Antaeotricha orgadopa

Scientific classification
- Domain: Eukaryota
- Kingdom: Animalia
- Phylum: Arthropoda
- Class: Insecta
- Order: Lepidoptera
- Family: Depressariidae
- Genus: Antaeotricha
- Species: A. orgadopa
- Binomial name: Antaeotricha orgadopa (Meyrick, 1925)
- Synonyms: Stenoma orgadopa Meyrick, 1925;

= Antaeotricha orgadopa =

- Authority: (Meyrick, 1925)
- Synonyms: Stenoma orgadopa Meyrick, 1925

Species of moth

Antaeotricha orgadopa is a moth of the family Depressariidae. It is found in Pará, Brazil.

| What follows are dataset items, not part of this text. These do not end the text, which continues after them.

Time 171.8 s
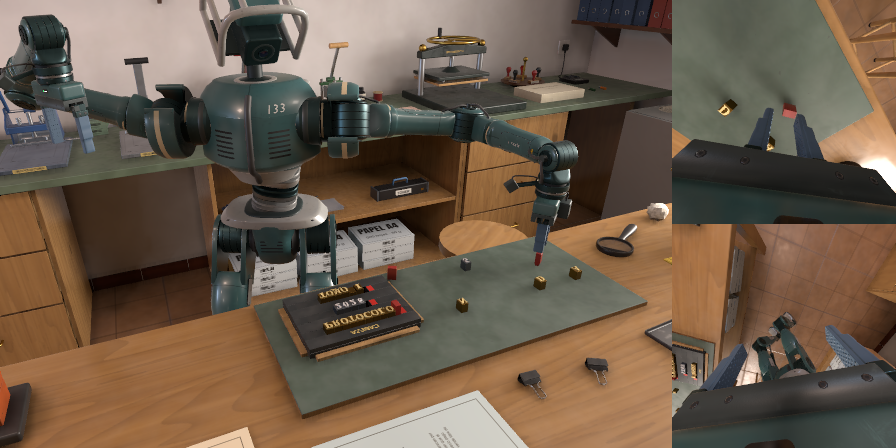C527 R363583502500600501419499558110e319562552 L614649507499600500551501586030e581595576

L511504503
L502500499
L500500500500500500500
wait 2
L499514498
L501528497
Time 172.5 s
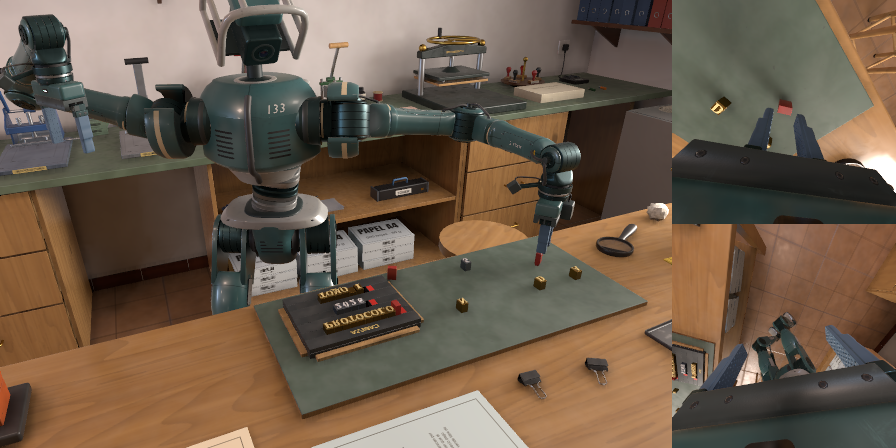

The wingspan is about 13 mm. The forewings are dark grey with the costal edge white from near the base to the cilia, with a slight thickening beyond the middle. There are three indistinct nearly straight oblique parallel blackish lines crossing the wing from the costa at about one-fourth, the middle, and three-fourths, the third shortly produced inwards on the costa, the lower end slightly recurved to the tornus. There is a marginal row of white dots around the apex and termen alternating with blackish dots. The hindwings are blackish-grey.